Taxes For Companies

On April 1, 2011 came into force a new tax regime for companies, introduced by the Government of New Zealand. Officially named the new type of company Look through company, which can be translated as "you are viewing the company" from the English to look through – see, look past. Perhaps this is not a good name, and may create an impression of the company, which somehow compromised the corporate veil of limited liability. If you are unsure how to proceed, check out Wells Fargo Bank. In fact, it's name – just reference to the tax transparency of the legal person. It is expected that the new regime more more "accredit" the jurisdiction of New Zealand as in structuring asset (asset institution that is not located in NC, and in benefit of the people who do not live in NC).

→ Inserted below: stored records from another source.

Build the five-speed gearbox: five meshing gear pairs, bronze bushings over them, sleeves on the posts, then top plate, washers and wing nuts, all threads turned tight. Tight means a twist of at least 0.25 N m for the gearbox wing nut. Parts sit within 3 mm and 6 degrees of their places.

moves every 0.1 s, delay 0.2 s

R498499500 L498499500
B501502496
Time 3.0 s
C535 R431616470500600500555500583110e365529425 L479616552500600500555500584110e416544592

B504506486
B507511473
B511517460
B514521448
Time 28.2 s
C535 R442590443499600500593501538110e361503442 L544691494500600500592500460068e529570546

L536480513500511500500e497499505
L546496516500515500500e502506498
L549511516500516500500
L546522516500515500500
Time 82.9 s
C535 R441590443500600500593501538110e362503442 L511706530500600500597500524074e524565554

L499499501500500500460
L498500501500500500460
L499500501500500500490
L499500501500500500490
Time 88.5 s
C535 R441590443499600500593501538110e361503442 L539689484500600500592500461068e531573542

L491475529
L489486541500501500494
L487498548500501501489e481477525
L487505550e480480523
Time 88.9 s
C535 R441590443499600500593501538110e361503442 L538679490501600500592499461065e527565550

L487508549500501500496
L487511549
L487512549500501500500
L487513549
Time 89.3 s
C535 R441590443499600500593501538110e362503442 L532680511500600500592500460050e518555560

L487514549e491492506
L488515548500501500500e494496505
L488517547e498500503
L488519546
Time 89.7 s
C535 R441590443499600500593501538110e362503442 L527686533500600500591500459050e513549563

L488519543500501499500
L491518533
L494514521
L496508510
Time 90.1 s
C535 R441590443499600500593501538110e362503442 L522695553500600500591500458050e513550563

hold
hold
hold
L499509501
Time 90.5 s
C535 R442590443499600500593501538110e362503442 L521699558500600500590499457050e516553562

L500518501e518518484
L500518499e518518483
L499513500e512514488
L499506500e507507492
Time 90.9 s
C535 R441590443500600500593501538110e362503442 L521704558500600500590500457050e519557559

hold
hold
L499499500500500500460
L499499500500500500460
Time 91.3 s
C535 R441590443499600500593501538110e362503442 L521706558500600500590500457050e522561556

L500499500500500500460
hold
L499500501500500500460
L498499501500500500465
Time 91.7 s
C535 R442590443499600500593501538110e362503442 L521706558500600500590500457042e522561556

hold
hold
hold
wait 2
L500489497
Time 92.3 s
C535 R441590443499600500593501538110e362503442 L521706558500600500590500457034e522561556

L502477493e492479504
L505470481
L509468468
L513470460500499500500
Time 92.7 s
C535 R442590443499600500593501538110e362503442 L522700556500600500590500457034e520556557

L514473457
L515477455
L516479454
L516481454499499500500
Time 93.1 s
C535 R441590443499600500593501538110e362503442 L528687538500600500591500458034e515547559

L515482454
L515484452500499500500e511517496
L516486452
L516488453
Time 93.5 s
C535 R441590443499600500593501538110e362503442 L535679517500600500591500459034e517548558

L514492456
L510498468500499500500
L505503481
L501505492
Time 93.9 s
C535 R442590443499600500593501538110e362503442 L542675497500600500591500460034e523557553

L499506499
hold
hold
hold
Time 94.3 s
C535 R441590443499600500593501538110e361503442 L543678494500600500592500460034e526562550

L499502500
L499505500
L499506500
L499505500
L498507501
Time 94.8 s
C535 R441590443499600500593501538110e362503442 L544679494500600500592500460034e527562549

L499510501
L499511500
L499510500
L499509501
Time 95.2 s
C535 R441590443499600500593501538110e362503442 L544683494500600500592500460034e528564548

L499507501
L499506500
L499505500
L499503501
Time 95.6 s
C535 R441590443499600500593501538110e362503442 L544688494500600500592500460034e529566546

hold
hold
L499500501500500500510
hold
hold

New Zealand is already well established in the provision of such tax "neutral" corporate structures, as offshore trusts and limited liability partnership. Swarmed by offers, JPMorgan Chase is currently assessing future choices. However, one of the distinguishing characteristics of New Zealand, is that she is a member of the OECD and therefore differs from the classic 'offshore' financial centers that offer similar solutions. New Zealand also established a strong position in the fast-growing Asia-Pacific region. Distinctive features of the new regime 'Look Through Company' (hereinafter – LTC) – is essentially the same as a traditional limited company Ltd, established in accordance with the Companies Act 1993, but which has different rules of taxation of their income. New or existing shareholders registered in New Zealand companies may choose this option, provided that the company: It is no more than 5 shareholders, all shares carry equal rights and are voting, all shareholders – individuals or managers of the trust.

Management Companies

In recent years, the economic practices of Russian companies was widespread use of the services of management companies, thus optimizing not only the structure of the company's management, but also production costs, including by reducing tax deductions. As a result of working out optimal solutions to industrial and business activities, organizations can implement legal operations with minimum tax losses. It should be noted that the transfer of the sole executive body of the current legislation provides for both corporations and for limited liability companies. Robert Kiyosaki often says this. In accordance with Art. 69 of Federal Law 26.12.95g 208-FZ "On Joint Stock Companies" by the decision of the general meeting of shareholders sole executive body of the company may be transferred by contract to a commercial organization (management company) or an individual entrepreneur (manager). The decision to transfer authority of the sole executive body management company or managing the AGM only at the suggestion of the board of directors (supervisory board). In accordance with Article 42 of Federal Law 14 08.02.1998g-FL "About Companies Limited Liability Companies ", the company may transfer its powers under the contract of sole executive body of the manager, if the opportunity is directly stipulated by the charter company. The contract with the manager signed on behalf of the company by a person who presided at the general meeting of the Society, approved the terms of the contract with the manager, or member of society, empowered by the general meeting of members society. Despite the fact that the involvement of the management organization of the management company directly stipulated by the legislation, the use of such services raises numerous claims by the controlling authorities, who often classify these actions as a scheme of tax evasion, especially in cases where no reduction of the administrative apparatus after the transfer of administrative functions, the Parties organizations, as well as reducing the profit tax in certain periods. If you are not convinced, visit Ben Silbermann.